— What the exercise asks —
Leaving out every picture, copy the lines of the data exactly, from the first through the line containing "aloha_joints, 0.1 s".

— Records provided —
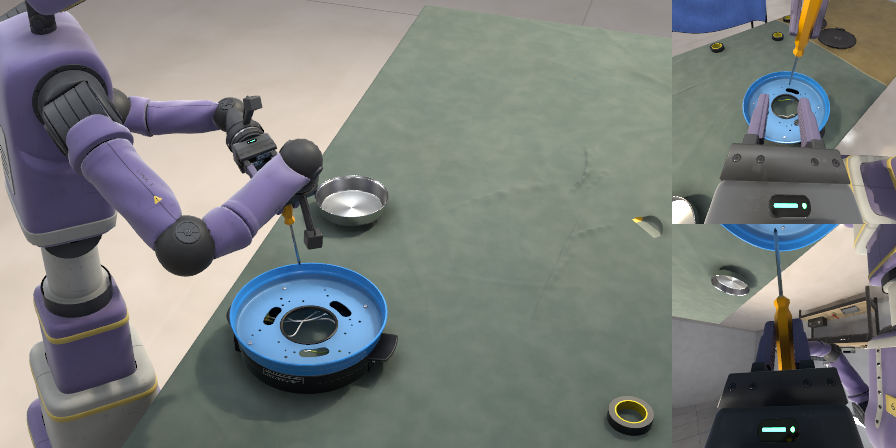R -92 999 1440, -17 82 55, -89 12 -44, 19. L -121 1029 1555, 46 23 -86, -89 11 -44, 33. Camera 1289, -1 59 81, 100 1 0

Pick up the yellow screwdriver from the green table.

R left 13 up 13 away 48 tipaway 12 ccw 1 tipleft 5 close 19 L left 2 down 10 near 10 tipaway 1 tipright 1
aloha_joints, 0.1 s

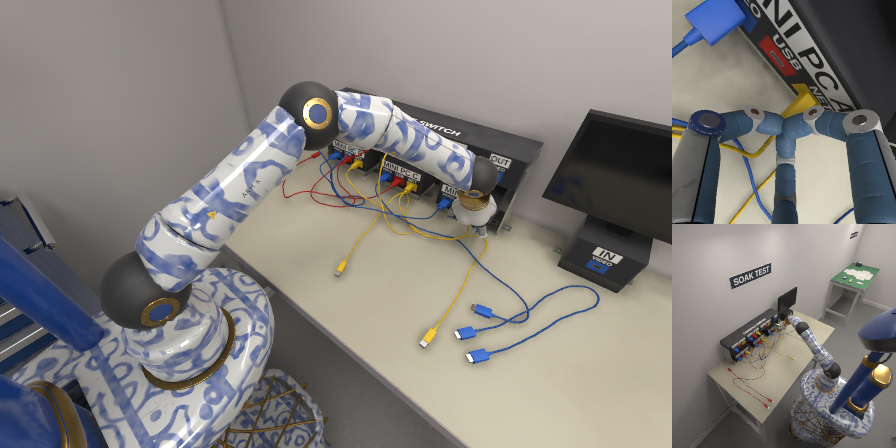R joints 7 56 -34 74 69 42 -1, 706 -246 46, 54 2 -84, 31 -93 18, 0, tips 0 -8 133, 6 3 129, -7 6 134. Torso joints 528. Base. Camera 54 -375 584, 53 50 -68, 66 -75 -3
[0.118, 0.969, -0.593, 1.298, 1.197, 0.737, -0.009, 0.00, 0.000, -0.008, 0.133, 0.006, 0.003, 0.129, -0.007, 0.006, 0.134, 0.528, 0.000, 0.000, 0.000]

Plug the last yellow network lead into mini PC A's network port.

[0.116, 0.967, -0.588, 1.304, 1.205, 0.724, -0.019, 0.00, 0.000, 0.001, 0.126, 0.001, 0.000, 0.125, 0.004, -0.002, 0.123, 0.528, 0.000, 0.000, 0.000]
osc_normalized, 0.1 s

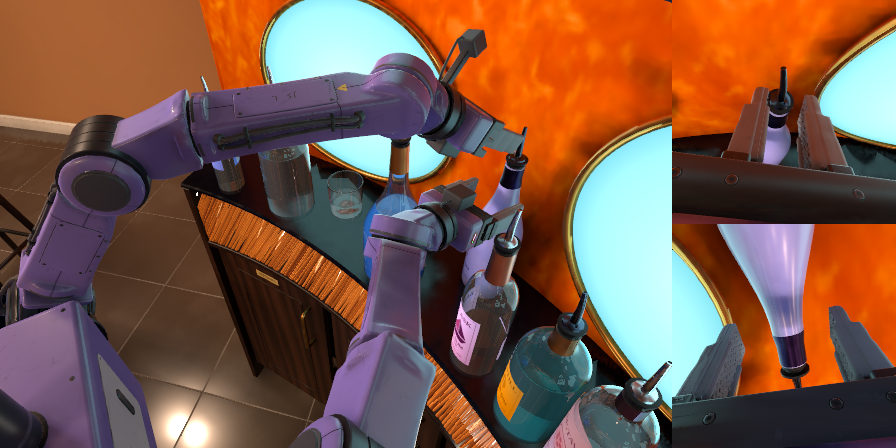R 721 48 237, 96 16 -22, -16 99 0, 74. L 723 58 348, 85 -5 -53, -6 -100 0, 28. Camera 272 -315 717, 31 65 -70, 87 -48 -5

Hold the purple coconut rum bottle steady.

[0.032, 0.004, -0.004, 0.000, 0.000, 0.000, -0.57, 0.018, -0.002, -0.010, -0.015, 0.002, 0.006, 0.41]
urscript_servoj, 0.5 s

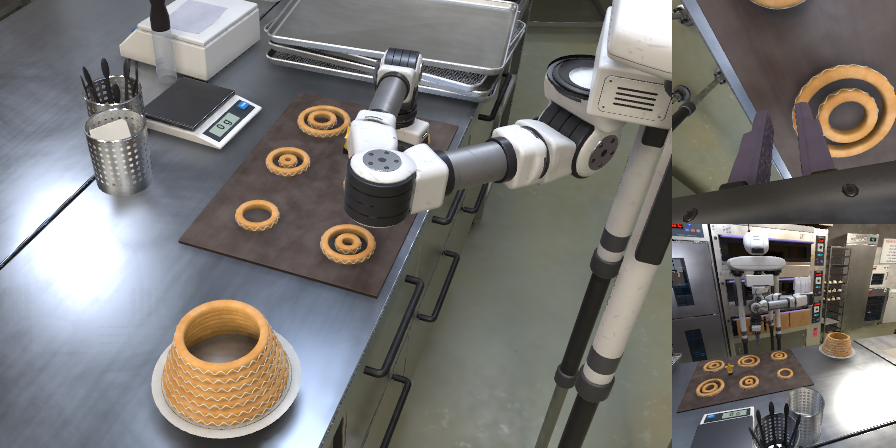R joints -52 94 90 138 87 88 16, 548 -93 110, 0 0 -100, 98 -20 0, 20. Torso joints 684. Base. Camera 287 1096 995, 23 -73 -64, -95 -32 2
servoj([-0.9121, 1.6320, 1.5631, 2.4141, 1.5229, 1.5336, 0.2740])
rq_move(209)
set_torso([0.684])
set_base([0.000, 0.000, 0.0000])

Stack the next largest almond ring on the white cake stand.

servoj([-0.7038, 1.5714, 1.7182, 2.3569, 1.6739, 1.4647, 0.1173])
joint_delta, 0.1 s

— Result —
R -92 999 1440, -17 82 55, -89 12 -44, 19. L -121 1029 1555, 46 23 -86, -89 11 -44, 33. Camera 1289, -1 59 81, 100 1 0

Pick up the yellow screwdriver from the green table.

R left 13 up 13 away 48 tipaway 12 ccw 1 tipleft 5 close 19 L left 2 down 10 near 10 tipaway 1 tipright 1
aloha_joints, 0.1 s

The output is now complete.